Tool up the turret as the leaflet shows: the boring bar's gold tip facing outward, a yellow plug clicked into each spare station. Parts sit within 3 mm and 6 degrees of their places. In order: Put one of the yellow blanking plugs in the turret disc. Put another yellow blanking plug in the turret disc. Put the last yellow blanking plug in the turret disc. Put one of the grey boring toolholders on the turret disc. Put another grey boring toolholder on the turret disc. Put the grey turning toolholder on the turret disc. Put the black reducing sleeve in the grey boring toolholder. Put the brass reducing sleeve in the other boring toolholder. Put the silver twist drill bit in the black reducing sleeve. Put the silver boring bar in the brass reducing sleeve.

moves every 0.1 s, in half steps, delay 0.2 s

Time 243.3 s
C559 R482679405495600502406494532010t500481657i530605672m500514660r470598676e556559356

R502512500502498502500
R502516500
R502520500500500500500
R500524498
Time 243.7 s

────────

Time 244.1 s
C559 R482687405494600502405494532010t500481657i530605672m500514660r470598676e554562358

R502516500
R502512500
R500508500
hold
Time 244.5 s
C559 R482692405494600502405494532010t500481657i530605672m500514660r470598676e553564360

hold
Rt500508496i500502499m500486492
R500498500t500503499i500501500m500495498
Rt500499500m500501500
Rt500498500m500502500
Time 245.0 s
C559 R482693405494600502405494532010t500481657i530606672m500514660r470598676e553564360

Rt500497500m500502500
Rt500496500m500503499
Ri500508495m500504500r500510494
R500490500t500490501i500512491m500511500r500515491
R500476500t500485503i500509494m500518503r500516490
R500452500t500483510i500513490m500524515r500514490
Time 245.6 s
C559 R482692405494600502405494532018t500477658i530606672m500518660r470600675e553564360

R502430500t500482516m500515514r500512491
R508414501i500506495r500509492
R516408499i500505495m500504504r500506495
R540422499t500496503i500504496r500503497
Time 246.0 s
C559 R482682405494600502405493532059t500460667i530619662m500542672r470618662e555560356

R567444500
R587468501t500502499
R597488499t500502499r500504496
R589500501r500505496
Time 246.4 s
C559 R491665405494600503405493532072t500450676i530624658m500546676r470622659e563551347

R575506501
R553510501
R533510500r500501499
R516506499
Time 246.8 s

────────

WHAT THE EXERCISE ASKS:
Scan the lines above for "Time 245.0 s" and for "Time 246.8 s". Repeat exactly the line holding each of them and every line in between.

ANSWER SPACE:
Time 245.0 s
C559 R482693405494600502405494532010t500481657i530606672m500514660r470598676e553564360

Rt500497500m500502500
Rt500496500m500503499
Ri500508495m500504500r500510494
R500490500t500490501i500512491m500511500r500515491
R500476500t500485503i500509494m500518503r500516490
R500452500t500483510i500513490m500524515r500514490
Time 245.6 s
C559 R482692405494600502405494532018t500477658i530606672m500518660r470600675e553564360

R502430500t500482516m500515514r500512491
R508414501i500506495r500509492
R516408499i500505495m500504504r500506495
R540422499t500496503i500504496r500503497
Time 246.0 s
C559 R482682405494600502405493532059t500460667i530619662m500542672r470618662e555560356

R567444500
R587468501t500502499
R597488499t500502499r500504496
R589500501r500505496
Time 246.4 s
C559 R491665405494600503405493532072t500450676i530624658m500546676r470622659e563551347

R575506501
R553510501
R533510500r500501499
R516506499
Time 246.8 s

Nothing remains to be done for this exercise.